Call center applications for retail stores include marketing research, lead generation, marketing campaigns, customer inquiries and complaints, catalogue sales, customer service, telephone orders and direct response order processing. Retail organizations are continuing to use call centers for both inbound and outbound calling.
Entertainment companies include cable television companies, radio and television stations, videocassette rental stores, electronic toy companies, theater, arts and entertainment organizations, professional sports organizations, movie theaters and newspaper, magazine and publishing companies. There are many call center applications for entertainment end- users.
Cable television companies need applications for customer service, installations and subscriptions dispatching staff for repair and technical support, and pay-per-view service.
Radio and television stations use call centers for fundraising drives, calls to live talk shows and calls for prize giveaways.
Large videocassette rental stores use call centers to enable customers to order videocassettes from home.
Electronic toy companies provide customer service, sales and information for those who have purchased or wish to purchase their products.
Theater, arts, and entertainment organizations sell subscriptions and tickets for single performances of theater productions, operas, classical and contemporary music concerts, dance recitals and various other entertainment events.

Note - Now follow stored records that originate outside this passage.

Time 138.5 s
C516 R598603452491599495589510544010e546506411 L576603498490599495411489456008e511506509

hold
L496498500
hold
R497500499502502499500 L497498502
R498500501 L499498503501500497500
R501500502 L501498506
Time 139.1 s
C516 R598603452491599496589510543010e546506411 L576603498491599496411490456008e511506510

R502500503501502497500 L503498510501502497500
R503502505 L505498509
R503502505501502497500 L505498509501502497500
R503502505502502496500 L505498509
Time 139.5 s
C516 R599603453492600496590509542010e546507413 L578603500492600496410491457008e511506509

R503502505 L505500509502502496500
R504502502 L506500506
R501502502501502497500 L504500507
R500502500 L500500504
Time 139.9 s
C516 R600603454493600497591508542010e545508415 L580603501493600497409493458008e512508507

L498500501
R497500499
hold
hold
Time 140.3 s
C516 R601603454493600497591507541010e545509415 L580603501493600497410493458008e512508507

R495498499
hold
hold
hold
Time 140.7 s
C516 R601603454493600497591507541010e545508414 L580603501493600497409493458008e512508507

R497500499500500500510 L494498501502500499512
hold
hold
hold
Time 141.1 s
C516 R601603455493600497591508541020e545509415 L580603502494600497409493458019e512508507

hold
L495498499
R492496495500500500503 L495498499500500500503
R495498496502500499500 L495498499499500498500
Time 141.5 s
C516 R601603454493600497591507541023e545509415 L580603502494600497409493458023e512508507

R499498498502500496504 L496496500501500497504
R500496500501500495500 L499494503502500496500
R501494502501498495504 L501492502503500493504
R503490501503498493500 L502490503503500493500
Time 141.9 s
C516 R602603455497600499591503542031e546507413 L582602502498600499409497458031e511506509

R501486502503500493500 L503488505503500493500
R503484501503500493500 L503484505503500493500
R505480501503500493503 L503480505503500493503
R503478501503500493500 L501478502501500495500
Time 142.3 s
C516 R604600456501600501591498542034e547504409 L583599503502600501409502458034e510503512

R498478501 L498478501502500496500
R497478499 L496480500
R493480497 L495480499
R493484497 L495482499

Professional sports organizations sell individual game and season tickets for baseball, basketball, football and hockey games, as well as for tennis and golf tournaments.
Movie theaters set up call centers for listing movie times and locations.
Newspapers, magazines and publishing companies permit customers to place classified advertising for jobs, real estate and personal ads over the telephone. They also use call centers for billing inquiries, renewal of subscriptions and customer service.
High-technology companies include computer hardware manufacturers, business machine companies and on-line service providers. High-technology companies use call centers for many applications.
Personal computer manufacturers use call centers to handle the large volume of calls received from people interested in purchasing a computer or obtaining technical assistance.
Software developers need telephone agents to answer questions concerning the specifications of new product offerings and to sell these products.
Similarly, electronics manufacturers, business machine companies and on-line services use call centers for sales operations, customer service and technical support.
Utilities include power companies and gas service providers. Utilities also use call centers for various applications. Power companies and gas service providers use inbound and outbound calling for customer service and collections. Other applications include help desk for reporting power failures, billing inquiries, customer input of meter readings and outbound calls concerning emergency staff coverage (dispatch). Deregulation in the telephone, cable and utilities industries is expected to increase opportunities for call center equipment providers.